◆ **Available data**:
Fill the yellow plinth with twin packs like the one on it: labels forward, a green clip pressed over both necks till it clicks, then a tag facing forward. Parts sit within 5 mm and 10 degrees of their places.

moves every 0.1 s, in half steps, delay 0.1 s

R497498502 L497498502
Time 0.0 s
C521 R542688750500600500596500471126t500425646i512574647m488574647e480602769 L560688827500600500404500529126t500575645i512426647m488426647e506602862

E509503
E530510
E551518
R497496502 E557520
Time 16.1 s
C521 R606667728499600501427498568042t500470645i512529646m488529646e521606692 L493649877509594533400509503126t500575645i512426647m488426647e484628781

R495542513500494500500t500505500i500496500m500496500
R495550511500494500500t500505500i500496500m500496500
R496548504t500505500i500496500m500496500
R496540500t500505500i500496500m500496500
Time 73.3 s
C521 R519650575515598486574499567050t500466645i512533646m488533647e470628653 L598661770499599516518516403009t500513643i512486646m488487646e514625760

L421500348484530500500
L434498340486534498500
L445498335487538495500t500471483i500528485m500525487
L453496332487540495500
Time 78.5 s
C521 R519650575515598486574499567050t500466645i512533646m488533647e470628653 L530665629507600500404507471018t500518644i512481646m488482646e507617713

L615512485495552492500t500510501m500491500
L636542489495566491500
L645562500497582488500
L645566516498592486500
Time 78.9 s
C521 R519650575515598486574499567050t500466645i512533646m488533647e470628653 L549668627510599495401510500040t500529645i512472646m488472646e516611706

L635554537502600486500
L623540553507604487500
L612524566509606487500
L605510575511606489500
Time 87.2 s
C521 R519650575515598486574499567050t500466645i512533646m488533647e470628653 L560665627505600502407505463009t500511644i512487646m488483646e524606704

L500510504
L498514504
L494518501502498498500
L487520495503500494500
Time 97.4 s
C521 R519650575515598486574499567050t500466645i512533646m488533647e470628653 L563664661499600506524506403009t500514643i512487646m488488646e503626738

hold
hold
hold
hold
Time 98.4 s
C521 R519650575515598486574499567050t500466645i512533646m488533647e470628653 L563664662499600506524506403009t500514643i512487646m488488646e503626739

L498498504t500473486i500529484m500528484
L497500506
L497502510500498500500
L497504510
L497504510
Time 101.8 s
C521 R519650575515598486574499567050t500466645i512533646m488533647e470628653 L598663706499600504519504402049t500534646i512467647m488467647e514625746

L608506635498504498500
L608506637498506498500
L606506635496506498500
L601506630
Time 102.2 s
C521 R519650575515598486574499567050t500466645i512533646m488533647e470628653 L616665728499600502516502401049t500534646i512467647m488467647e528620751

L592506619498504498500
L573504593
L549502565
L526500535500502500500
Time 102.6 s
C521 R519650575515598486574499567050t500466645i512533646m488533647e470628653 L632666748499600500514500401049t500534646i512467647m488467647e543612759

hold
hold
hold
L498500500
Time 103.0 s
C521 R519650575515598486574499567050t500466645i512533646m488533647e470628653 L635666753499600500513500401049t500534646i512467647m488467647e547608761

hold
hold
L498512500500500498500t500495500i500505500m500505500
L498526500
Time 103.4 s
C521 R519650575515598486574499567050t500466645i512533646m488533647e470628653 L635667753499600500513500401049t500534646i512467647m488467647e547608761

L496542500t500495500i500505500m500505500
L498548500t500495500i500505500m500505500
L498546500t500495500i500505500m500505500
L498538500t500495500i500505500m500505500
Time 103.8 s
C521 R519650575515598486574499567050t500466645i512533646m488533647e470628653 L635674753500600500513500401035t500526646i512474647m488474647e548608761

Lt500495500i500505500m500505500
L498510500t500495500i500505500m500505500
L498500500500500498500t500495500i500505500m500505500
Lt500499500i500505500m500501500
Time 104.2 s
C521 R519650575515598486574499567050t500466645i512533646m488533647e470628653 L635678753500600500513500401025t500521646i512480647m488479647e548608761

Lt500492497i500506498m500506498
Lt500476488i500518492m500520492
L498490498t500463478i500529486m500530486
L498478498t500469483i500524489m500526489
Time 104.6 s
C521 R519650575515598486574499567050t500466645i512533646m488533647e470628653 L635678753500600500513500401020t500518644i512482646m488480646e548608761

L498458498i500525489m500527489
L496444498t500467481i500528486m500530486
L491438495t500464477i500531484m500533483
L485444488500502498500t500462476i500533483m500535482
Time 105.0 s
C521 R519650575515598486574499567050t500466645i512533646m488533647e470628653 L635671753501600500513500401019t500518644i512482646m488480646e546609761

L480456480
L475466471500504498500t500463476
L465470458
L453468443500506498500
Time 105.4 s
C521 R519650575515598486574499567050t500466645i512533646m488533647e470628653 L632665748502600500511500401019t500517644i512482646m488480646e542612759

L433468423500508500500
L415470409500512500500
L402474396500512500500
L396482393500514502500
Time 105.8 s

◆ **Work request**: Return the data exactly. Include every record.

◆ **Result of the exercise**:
Fill the yellow plinth with twin packs like the one on it: labels forward, a green clip pressed over both necks till it clicks, then a tag facing forward. Parts sit within 5 mm and 10 degrees of their places.

moves every 0.1 s, in half steps, delay 0.1 s

R497498502 L497498502
Time 0.0 s
C521 R542688750500600500596500471126t500425646i512574647m488574647e480602769 L560688827500600500404500529126t500575645i512426647m488426647e506602862

E509503
E530510
E551518
R497496502 E557520
Time 16.1 s
C521 R606667728499600501427498568042t500470645i512529646m488529646e521606692 L493649877509594533400509503126t500575645i512426647m488426647e484628781

R495542513500494500500t500505500i500496500m500496500
R495550511500494500500t500505500i500496500m500496500
R496548504t500505500i500496500m500496500
R496540500t500505500i500496500m500496500
Time 73.3 s
C521 R519650575515598486574499567050t500466645i512533646m488533647e470628653 L598661770499599516518516403009t500513643i512486646m488487646e514625760

L421500348484530500500
L434498340486534498500
L445498335487538495500t500471483i500528485m500525487
L453496332487540495500
Time 78.5 s
C521 R519650575515598486574499567050t500466645i512533646m488533647e470628653 L530665629507600500404507471018t500518644i512481646m488482646e507617713

L615512485495552492500t500510501m500491500
L636542489495566491500
L645562500497582488500
L645566516498592486500
Time 78.9 s
C521 R519650575515598486574499567050t500466645i512533646m488533647e470628653 L549668627510599495401510500040t500529645i512472646m488472646e516611706

L635554537502600486500
L623540553507604487500
L612524566509606487500
L605510575511606489500
Time 87.2 s
C521 R519650575515598486574499567050t500466645i512533646m488533647e470628653 L560665627505600502407505463009t500511644i512487646m488483646e524606704

L500510504
L498514504
L494518501502498498500
L487520495503500494500
Time 97.4 s
C521 R519650575515598486574499567050t500466645i512533646m488533647e470628653 L563664661499600506524506403009t500514643i512487646m488488646e503626738

hold
hold
hold
hold
Time 98.4 s
C521 R519650575515598486574499567050t500466645i512533646m488533647e470628653 L563664662499600506524506403009t500514643i512487646m488488646e503626739

L498498504t500473486i500529484m500528484
L497500506
L497502510500498500500
L497504510
L497504510
Time 101.8 s
C521 R519650575515598486574499567050t500466645i512533646m488533647e470628653 L598663706499600504519504402049t500534646i512467647m488467647e514625746

L608506635498504498500
L608506637498506498500
L606506635496506498500
L601506630
Time 102.2 s
C521 R519650575515598486574499567050t500466645i512533646m488533647e470628653 L616665728499600502516502401049t500534646i512467647m488467647e528620751

L592506619498504498500
L573504593
L549502565
L526500535500502500500
Time 102.6 s
C521 R519650575515598486574499567050t500466645i512533646m488533647e470628653 L632666748499600500514500401049t500534646i512467647m488467647e543612759

hold
hold
hold
L498500500
Time 103.0 s
C521 R519650575515598486574499567050t500466645i512533646m488533647e470628653 L635666753499600500513500401049t500534646i512467647m488467647e547608761

hold
hold
L498512500500500498500t500495500i500505500m500505500
L498526500
Time 103.4 s
C521 R519650575515598486574499567050t500466645i512533646m488533647e470628653 L635667753499600500513500401049t500534646i512467647m488467647e547608761

L496542500t500495500i500505500m500505500
L498548500t500495500i500505500m500505500
L498546500t500495500i500505500m500505500
L498538500t500495500i500505500m500505500
Time 103.8 s
C521 R519650575515598486574499567050t500466645i512533646m488533647e470628653 L635674753500600500513500401035t500526646i512474647m488474647e548608761

Lt500495500i500505500m500505500
L498510500t500495500i500505500m500505500
L498500500500500498500t500495500i500505500m500505500
Lt500499500i500505500m500501500
Time 104.2 s
C521 R519650575515598486574499567050t500466645i512533646m488533647e470628653 L635678753500600500513500401025t500521646i512480647m488479647e548608761

Lt500492497i500506498m500506498
Lt500476488i500518492m500520492
L498490498t500463478i500529486m500530486
L498478498t500469483i500524489m500526489
Time 104.6 s
C521 R519650575515598486574499567050t500466645i512533646m488533647e470628653 L635678753500600500513500401020t500518644i512482646m488480646e548608761

L498458498i500525489m500527489
L496444498t500467481i500528486m500530486
L491438495t500464477i500531484m500533483
L485444488500502498500t500462476i500533483m500535482
Time 105.0 s
C521 R519650575515598486574499567050t500466645i512533646m488533647e470628653 L635671753501600500513500401019t500518644i512482646m488480646e546609761

L480456480
L475466471500504498500t500463476
L465470458
L453468443500506498500
Time 105.4 s
C521 R519650575515598486574499567050t500466645i512533646m488533647e470628653 L632665748502600500511500401019t500517644i512482646m488480646e542612759

L433468423500508500500
L415470409500512500500
L402474396500512500500
L396482393500514502500
Time 105.8 s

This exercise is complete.